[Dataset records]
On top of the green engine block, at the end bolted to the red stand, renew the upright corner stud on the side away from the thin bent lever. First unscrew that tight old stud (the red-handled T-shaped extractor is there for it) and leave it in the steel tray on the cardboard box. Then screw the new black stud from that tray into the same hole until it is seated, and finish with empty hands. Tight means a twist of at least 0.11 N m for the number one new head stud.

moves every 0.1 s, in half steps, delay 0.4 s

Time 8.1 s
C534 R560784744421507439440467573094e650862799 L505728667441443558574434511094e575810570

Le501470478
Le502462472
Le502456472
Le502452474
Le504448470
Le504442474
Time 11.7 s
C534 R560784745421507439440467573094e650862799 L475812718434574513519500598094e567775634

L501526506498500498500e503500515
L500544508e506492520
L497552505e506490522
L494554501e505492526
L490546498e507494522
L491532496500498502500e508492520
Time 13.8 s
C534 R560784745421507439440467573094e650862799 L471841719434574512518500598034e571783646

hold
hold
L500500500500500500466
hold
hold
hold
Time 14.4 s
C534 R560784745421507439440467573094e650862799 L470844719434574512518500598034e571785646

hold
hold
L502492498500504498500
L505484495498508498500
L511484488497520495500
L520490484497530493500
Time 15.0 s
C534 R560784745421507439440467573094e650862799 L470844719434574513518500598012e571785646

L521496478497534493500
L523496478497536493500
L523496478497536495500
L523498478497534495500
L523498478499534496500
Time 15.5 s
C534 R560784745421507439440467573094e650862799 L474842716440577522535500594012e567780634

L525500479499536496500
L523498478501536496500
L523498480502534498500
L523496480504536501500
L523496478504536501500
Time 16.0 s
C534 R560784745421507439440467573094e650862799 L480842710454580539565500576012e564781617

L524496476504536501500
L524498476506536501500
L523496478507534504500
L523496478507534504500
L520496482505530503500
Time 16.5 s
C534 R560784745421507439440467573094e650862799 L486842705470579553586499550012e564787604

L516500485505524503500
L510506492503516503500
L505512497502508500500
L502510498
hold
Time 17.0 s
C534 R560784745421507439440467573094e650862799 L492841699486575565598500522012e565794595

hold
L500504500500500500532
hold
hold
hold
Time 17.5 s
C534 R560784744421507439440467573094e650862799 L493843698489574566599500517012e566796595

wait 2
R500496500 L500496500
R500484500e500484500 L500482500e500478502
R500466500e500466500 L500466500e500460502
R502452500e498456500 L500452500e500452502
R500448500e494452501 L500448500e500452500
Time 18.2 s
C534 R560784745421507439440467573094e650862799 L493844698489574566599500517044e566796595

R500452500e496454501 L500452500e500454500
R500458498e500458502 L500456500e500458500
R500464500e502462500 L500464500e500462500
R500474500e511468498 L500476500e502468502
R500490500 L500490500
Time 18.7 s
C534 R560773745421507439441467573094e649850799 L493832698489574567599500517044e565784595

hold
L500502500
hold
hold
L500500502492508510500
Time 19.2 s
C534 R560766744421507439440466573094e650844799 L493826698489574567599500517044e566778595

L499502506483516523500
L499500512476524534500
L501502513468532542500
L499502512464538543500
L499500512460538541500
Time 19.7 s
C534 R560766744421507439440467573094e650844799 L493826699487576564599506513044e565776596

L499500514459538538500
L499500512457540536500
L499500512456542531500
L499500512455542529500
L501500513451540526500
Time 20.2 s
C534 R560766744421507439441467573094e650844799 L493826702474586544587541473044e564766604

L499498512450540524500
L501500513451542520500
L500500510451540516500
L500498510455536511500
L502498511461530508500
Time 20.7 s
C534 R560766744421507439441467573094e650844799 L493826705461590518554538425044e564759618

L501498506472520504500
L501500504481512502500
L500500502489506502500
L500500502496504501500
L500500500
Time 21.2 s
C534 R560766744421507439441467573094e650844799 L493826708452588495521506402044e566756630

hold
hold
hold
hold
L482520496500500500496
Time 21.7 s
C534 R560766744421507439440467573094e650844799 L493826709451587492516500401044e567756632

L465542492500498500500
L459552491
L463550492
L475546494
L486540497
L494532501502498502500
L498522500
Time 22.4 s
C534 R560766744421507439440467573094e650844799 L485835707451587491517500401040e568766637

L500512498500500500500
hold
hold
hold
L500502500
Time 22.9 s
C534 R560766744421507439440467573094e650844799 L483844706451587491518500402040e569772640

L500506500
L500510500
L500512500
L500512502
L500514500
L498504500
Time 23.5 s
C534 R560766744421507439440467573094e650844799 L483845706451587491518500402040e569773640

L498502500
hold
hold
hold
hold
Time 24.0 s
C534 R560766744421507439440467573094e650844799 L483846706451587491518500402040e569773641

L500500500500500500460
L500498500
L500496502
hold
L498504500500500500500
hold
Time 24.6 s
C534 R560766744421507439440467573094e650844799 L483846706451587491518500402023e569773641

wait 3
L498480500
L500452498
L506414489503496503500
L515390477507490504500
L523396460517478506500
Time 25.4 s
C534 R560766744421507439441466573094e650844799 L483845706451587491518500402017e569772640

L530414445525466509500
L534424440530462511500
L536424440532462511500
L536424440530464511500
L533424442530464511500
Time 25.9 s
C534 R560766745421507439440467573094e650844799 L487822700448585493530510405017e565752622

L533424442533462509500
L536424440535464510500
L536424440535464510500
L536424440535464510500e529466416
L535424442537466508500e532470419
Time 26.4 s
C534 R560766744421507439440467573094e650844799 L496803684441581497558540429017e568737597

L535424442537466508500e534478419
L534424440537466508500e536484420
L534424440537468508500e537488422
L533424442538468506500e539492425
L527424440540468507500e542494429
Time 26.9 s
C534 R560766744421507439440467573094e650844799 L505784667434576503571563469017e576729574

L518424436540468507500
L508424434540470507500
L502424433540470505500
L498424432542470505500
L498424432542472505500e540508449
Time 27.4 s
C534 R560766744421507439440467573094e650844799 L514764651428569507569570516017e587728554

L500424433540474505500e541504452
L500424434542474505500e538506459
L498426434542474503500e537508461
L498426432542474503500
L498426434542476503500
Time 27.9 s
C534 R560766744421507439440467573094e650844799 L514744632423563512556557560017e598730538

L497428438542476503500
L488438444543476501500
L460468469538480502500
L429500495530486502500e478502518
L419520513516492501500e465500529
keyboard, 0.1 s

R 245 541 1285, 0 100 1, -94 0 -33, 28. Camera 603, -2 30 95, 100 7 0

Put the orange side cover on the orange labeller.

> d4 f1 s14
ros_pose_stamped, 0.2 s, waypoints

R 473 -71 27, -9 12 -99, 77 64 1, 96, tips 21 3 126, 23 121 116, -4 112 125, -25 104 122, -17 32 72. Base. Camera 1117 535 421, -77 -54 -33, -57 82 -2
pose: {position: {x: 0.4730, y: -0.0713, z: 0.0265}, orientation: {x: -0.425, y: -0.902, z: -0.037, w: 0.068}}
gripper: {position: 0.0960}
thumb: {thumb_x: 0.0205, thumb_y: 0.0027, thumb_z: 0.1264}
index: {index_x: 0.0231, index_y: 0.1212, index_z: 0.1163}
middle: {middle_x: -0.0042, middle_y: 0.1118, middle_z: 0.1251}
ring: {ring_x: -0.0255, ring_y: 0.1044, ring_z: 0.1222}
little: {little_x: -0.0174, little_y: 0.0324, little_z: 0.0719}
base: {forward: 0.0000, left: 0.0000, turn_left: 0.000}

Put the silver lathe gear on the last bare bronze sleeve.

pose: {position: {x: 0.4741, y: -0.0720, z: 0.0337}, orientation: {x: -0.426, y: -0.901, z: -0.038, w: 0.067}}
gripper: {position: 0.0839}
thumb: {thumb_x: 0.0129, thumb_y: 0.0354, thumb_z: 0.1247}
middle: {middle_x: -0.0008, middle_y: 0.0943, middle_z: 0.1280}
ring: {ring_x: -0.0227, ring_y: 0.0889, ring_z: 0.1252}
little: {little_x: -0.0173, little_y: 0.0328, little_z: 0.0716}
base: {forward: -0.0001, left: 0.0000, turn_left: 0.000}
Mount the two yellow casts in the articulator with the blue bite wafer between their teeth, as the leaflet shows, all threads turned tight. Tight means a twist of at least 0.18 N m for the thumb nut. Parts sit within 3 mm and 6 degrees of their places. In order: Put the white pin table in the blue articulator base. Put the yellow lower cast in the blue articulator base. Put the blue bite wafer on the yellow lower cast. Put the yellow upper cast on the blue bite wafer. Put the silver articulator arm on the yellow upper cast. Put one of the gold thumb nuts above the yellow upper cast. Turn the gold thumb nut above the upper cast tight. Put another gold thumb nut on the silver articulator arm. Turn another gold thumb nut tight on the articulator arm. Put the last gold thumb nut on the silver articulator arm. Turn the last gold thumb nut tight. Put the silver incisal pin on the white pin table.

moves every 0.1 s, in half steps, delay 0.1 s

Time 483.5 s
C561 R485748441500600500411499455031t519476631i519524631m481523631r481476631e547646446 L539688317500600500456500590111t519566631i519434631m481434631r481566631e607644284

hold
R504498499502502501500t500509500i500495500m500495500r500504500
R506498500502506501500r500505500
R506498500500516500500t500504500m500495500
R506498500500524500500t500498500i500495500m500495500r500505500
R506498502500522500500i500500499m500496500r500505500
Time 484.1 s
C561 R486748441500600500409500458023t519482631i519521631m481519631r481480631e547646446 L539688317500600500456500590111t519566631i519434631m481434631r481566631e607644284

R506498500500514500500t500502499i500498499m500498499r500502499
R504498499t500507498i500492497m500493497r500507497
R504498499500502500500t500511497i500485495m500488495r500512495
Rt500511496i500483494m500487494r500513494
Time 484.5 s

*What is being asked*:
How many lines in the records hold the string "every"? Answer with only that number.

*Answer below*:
2